頬を真っ赤に染めて、唇を尖らせて――上目遣いに言った。
「……ごめんね。不意打ちだと心の準備ができなくって……恥ずかしいから。えっと、見たいって思ってくれたのは……ちょびっと嬉しいんだけど、ね?」
「嬉しい……の?」
「そんなの、聞き直さないでよ……えっち」
そして結花は、「えへへっ」とはにかむように笑うと。
囁くように、言った。
「大好きな遊くんだもん。

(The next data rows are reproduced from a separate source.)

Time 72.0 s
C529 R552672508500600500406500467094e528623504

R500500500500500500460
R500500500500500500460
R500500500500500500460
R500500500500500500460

魅力を感じてくれたんなら――嬉しいに決まってるじゃんよ」
◆
そんなこんなで――俺は汗だくになってた身体をタオルで拭いて、部屋着に着替えると、リビングのソファに腰掛けた。
なんだか思った以上に、脚がパンパンになってるな……。
ちなみに結花は、先にシャワーを浴びに行ってる。
――ジョギングに、即効性があるのかは知らないけど。
少しでも結花にとって、満足いく結果が出てたらいいなって思う。
昨日と一昨日みたいに、ひどく思い悩んでる結花の姿なんて……見てられないから。
「……ひぃぃぃぃ……もう、おしまいだよぉぉぉ……」
か細い悲鳴が聞こえたかと思うと――ガチャッとリビングのドアが開いて。
部屋着姿になった結花が、ばたりとその場に倒れ込んだ。
「ゆ、結花!? だ、大丈夫?」
「大丈夫じゃないでーす……どうも、全然体重の減らなかった、ぽっちゃり結花ちゃんでーす、こんにちはー……」
「とんでもない自虐だな!? だから全然、ぽっちゃりじゃないから、落ち着いて!?」
絶望してる結花をフォローしつつ――俺はさすがに、おかしくない? って思う。
だって、あんなにジョギングしたんだよ?
さすがにまったく減らないってのはおかしくないか?
ひょっとして、体重計に問題があるんじゃあ……。
というわけで――絶望に打ちひしがれてる結花を連れて、俺は脱衣所に移動した。
そこにあるのは、件の体重計。
「ちなみに結花、前に比べてどれくらい増えてたの?」
「……はいはい、二キロですよーだ。二キロ! 女子高生が、二キロ増量!!」
騒がしい結花は、ひとまずスルーして。
取りあえず俺も、その体重計に乗ってみる。
針がぐらぐらと揺れて、指した先の体重は…………。
「……うん。俺も前に計ったときから、二キロ増えてるな」
「いやぁぁぁぁ……ってことは、私の用意する食事がよくなかったってこと? こんなんじゃ、とても遊くんのお嫁さんになんて、なれないよぉぉぉ……」
「違う違う。そうじゃなくって――体重計がずれてんじゃないのって、言いたいの!」
「……へ?」
体重計から降りると、針の調整ができないかなと思い、ひっくり返してみる。
すると――そこには、なんかノートの切れ端みたいなメモが貼り付けられていた。
『どう? ダイエットを名目に、子作り運動に発展するのを、期待してるし』
――またこいつの仕業か!!
「けけけっ」と小悪魔みたいに笑う那由の姿を幻視して、俺は深くため息を吐いた。
「……変だとは思ってたんだよな。文化祭の後、なんのいたずらも仕掛けず、帰ってったから。あの愚妹が、なんもしないわけがないんだよな……ってわけで、結花。今回のダイエット騒動は、那由が体重計に細工を仕掛けたからで――」
「……遊くん。ちょっと、電話してきていいかな?」
――――その後。
電話口で、修羅のような勢いの結花に怒られた那由は。
涙声で「ごめんなさい、もうしません」を連呼することになったのだった。
まぁ……完全にあいつの、自業自得だけど。